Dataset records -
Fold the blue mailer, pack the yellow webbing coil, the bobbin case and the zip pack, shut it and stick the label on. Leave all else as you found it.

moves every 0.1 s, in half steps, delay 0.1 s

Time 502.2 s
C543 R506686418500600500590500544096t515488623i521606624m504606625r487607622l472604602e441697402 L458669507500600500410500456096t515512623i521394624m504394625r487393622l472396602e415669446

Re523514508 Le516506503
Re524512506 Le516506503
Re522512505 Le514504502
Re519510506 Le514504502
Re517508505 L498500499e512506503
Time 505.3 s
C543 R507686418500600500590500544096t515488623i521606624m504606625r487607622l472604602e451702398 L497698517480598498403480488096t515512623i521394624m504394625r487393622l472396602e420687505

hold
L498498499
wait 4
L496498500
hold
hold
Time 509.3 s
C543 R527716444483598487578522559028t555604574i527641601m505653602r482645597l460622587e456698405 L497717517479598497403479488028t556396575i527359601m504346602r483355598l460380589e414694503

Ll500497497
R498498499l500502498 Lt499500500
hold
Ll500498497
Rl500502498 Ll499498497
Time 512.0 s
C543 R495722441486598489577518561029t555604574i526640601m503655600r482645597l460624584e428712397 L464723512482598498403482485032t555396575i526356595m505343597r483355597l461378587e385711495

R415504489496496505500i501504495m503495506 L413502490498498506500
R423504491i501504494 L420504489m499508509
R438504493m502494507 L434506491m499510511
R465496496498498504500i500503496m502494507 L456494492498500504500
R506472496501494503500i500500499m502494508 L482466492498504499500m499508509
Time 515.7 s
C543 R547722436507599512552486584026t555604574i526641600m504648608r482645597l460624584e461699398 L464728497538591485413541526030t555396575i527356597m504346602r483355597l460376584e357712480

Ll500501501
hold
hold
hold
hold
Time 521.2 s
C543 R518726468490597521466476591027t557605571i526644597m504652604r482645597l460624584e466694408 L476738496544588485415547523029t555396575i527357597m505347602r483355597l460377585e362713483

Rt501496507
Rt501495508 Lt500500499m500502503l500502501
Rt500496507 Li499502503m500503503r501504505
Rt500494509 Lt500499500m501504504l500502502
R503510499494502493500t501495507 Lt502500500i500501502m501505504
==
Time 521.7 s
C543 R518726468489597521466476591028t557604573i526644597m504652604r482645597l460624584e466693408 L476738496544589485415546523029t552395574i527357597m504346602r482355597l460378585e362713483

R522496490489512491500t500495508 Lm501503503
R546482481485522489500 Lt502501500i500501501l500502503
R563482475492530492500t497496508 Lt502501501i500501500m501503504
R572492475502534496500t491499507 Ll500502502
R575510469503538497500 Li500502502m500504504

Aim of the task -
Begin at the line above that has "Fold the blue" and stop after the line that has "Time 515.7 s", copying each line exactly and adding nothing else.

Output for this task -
Fold the blue mailer, pack the yellow webbing coil, the bobbin case and the zip pack, shut it and stick the label on. Leave all else as you found it.

moves every 0.1 s, in half steps, delay 0.1 s

Time 502.2 s
C543 R506686418500600500590500544096t515488623i521606624m504606625r487607622l472604602e441697402 L458669507500600500410500456096t515512623i521394624m504394625r487393622l472396602e415669446

Re523514508 Le516506503
Re524512506 Le516506503
Re522512505 Le514504502
Re519510506 Le514504502
Re517508505 L498500499e512506503
Time 505.3 s
C543 R507686418500600500590500544096t515488623i521606624m504606625r487607622l472604602e451702398 L497698517480598498403480488096t515512623i521394624m504394625r487393622l472396602e420687505

hold
L498498499
wait 4
L496498500
hold
hold
Time 509.3 s
C543 R527716444483598487578522559028t555604574i527641601m505653602r482645597l460622587e456698405 L497717517479598497403479488028t556396575i527359601m504346602r483355598l460380589e414694503

Ll500497497
R498498499l500502498 Lt499500500
hold
Ll500498497
Rl500502498 Ll499498497
Time 512.0 s
C543 R495722441486598489577518561029t555604574i526640601m503655600r482645597l460624584e428712397 L464723512482598498403482485032t555396575i526356595m505343597r483355597l461378587e385711495

R415504489496496505500i501504495m503495506 L413502490498498506500
R423504491i501504494 L420504489m499508509
R438504493m502494507 L434506491m499510511
R465496496498498504500i500503496m502494507 L456494492498500504500
R506472496501494503500i500500499m502494508 L482466492498504499500m499508509
Time 515.7 s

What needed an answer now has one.